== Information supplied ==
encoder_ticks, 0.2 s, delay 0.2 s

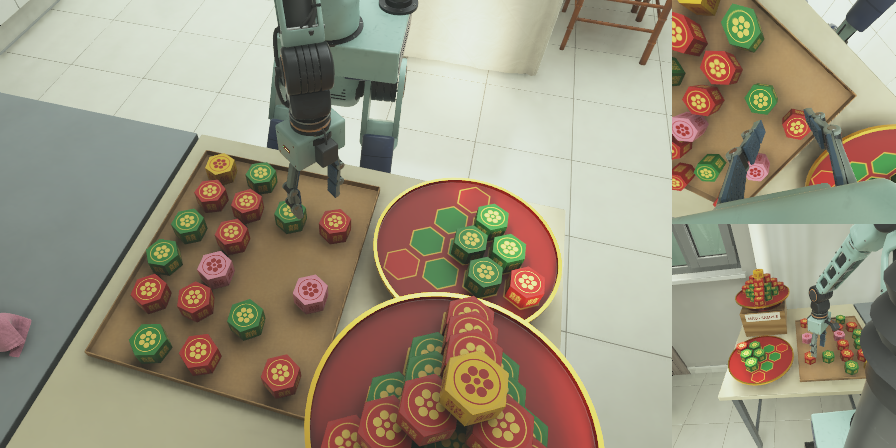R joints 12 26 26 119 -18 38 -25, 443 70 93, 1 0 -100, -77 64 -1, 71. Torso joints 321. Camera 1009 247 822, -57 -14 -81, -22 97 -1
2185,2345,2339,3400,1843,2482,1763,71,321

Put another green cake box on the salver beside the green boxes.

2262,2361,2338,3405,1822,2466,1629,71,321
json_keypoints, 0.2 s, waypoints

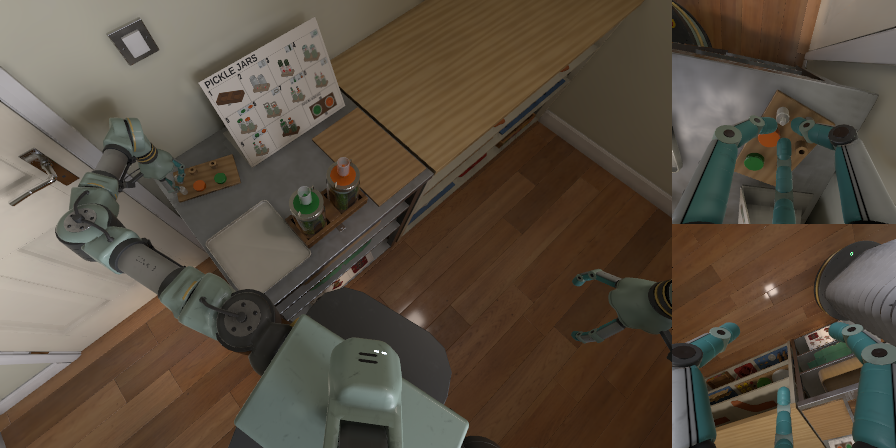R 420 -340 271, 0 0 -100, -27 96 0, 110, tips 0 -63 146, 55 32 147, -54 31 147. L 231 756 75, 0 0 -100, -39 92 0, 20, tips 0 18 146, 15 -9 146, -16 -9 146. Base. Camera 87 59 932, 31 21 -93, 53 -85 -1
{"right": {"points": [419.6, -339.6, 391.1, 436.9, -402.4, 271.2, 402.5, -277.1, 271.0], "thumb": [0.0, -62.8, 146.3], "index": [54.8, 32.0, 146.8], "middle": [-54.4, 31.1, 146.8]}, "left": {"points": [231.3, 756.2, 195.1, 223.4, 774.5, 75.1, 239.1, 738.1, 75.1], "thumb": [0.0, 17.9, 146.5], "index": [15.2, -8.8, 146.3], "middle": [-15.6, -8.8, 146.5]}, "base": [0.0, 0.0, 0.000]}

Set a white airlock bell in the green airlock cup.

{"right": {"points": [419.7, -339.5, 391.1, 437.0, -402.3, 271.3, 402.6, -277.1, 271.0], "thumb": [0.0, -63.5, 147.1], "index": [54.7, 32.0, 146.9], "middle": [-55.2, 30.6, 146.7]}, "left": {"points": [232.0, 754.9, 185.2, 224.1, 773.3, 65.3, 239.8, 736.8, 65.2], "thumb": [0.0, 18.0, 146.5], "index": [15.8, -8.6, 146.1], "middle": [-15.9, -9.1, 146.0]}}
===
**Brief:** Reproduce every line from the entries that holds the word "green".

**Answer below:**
Put another green cake box on the salver beside the green boxes.
Set a white airlock bell in the green airlock cup.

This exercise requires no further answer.